Gilroy Dispatch | Mark Powell
Causing a rattle that would make a den of diamondbacks jealous, Casey Johansen plopped a clattering, shoe box-sized pill carrier on her kitchen table.
Unfastening one of many small plastic flaps, this one marked "Thursday," she scooped up a handful of multi-colored meds - reds, whites, yellows - and placed them in a tight pile.
"It's insane. Morning, noon and night," the 22-year-old said, standing in the kitchen of her Gilroy home off Buena Vista Avenue last Wednesday afternoon.
Antivirals, antibiotics, antifungals and a host of others - she takes about 35 pills each day at precise times. She expects to gulp down the glut of pills for another year. After that, she'll have to pop at least five of them every day for the rest of her life.
"But everything will be cut down as time goes on," she said.

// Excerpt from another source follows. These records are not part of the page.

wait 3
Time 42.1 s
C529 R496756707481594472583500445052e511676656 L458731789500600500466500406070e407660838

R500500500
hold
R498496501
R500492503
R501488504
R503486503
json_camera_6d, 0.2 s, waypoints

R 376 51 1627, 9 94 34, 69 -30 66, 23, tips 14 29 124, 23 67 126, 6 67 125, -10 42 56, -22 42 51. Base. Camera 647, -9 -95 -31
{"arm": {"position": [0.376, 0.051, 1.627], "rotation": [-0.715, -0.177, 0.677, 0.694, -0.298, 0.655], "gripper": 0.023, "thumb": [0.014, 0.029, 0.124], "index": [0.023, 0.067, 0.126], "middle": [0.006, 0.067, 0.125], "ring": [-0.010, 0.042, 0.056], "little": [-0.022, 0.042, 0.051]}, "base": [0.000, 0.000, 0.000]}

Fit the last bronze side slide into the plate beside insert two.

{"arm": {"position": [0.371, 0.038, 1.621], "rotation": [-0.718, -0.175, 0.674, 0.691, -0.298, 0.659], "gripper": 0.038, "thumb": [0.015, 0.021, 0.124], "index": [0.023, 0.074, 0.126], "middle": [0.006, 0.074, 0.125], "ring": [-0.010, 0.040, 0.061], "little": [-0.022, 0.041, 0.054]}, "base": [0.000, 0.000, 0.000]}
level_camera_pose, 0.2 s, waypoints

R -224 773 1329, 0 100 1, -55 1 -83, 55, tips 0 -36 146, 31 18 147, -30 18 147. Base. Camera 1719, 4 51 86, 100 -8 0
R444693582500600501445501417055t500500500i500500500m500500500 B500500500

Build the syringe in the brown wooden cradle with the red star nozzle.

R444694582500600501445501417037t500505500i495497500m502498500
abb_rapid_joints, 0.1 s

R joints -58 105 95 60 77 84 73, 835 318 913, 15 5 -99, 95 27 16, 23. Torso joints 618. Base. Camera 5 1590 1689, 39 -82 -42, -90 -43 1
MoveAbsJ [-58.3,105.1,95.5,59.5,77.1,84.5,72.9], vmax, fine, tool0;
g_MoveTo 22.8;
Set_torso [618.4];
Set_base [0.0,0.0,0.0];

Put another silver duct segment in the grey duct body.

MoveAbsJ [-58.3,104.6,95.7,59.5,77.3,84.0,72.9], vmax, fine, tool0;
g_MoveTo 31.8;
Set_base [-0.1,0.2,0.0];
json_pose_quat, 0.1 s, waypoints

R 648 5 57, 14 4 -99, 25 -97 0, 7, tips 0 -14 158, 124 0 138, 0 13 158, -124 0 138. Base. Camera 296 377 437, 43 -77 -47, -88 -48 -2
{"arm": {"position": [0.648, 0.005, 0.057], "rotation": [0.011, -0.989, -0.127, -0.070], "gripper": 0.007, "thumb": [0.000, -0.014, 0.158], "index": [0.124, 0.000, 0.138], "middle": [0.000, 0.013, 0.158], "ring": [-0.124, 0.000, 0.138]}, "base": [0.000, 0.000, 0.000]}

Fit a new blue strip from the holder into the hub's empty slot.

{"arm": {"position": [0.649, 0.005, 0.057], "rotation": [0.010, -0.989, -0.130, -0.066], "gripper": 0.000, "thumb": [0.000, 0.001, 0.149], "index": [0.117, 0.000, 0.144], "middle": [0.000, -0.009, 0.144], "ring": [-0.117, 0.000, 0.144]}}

Fortunately, time is something Johansen now has. A new life and a new outlook, all thanks to an early Christmas present: half her older sister's liver.
Johansen, who's battled confounding liver illnesses since age 8, including a rare bile duct disease, once feared an early death. Now, she says she could feel a difference "within a couple of days" after waking up Nov. 17 at the University of California, San Francisco Medical Center with the new vital organ.